As requested, the OLC published its official opinion on Obama's immigration proposal prior to his announcement on November 20. The opinion determined that the president had the authority to prioritize and defer some deportations over others -- but that apparently wasn't enough to appease the Journal. In a November 24 editorial, the Journal criticized the OLC's opinion: "Now that we've studied the legal memo his government used to support his order, his abuse of power looks even worse." But the editorial incorrectly claimed the opinion allowed the president to "rewrite" the law by "exempting whole categories of people and extending federal benefits that they aren't entitled to by statute." Worse, the Journal falsely claimed the memo omitted information that it actually included. From the November 24 editorial:
The problem, as the Justice Department's Office of Legal Counsel (OLC) concedes in the 33-page document, is that "the Executive cannot, under the guise of exercising enforcement discretion, attempt to effectively rewrite laws to match its policy preferences" or apply "set formulas or bright-line rules." Yet Mr. Obama is making precisely such a rewrite, by exempting whole categories of people and extending federal benefits that they aren't entitled to by statute.
By recognizing that there is no categorical exemption, the OLC is implicitly admitting that Mr. Obama is stretching prosecutorial discretion beyond legal norms.
These are the kind of errors that normally scrupulous lawyers make under deadlines or political pressure. The OLC memo reveals that the White House did not submit formal legal questions until Wednesday, Nov. 19, and the OLC drafted the opinion the same day. The details of the new program weren't complete and submitted to the Justice Department until Monday. The OLC published the memo on Thursday, Nov. 20.

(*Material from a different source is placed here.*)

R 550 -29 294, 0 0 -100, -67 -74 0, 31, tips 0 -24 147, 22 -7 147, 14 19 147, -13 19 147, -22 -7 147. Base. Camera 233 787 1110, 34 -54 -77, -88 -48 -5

We wouldn't be surprised if some West Wing minion read our editorial [from November 16] "The Missing Immigration Memo," panicked, and rushed one out. Mr. Obama's political calculation --in keeping with his lawlessness on health care, drug policy and the rest -- seems to be that he'll dispense with laws or parts of laws that displease him and dare Congress to challenge him. Republicans can and should take the dare.